Just moving the parameters into the FnOnce is so much cleaner.
It seems also nice to implement it on the error. But it feels a bit off, like the error is wrapping my function? Hmm

Having the possibility to return something on error seems nice, but I fail to see the advantage. Also, I miss the comfort of having an automatic status reflecting the error status.

So

fn somecall() -> Result<()> {}

#[no_mangle]
pub extern "C" fn app_init(
  error: ErrorClusterPtr
) -> LVStatusCode {
with_lverrorhandling!(&error, 
|| {
// do whatever
somecall()?;
},())
}

This way I had the StatusCode for free. (For the status code I'm fine if it is either LVStatusCode::SUCCESS or something else.
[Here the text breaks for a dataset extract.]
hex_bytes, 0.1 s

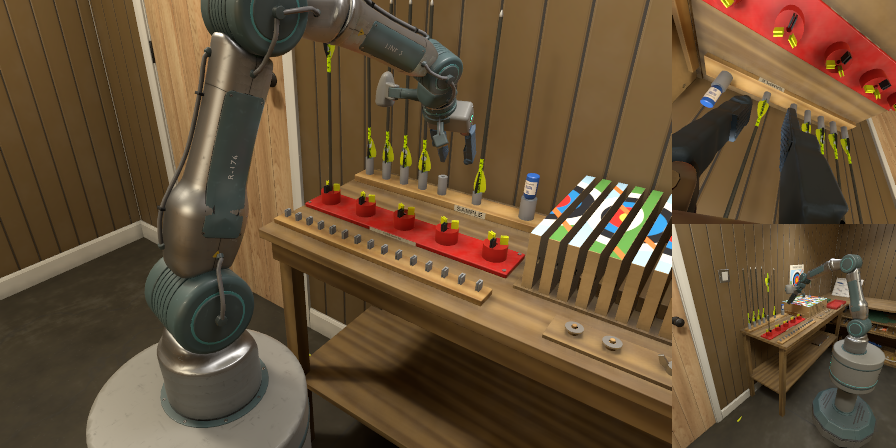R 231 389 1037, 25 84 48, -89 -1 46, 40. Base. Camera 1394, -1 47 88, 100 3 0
With the current implementation as a function, I think I cannot actually have the return value reflect the error code easily?

#[no_mangle]
pub extern "C" fn app_init(
  error: ErrorClusterPtr
) -> LVStatusCode {
   error.wrap_function( InternalError::Misc,
|| {
// do whatever
somecall()?;
}
)
}

If we model the error handling after the LV semantics, the wrap_function should always wrap the full function body. Is there then ever a reason to return a status different from "SUCCESS" or the error code (FAILURE) to the caller?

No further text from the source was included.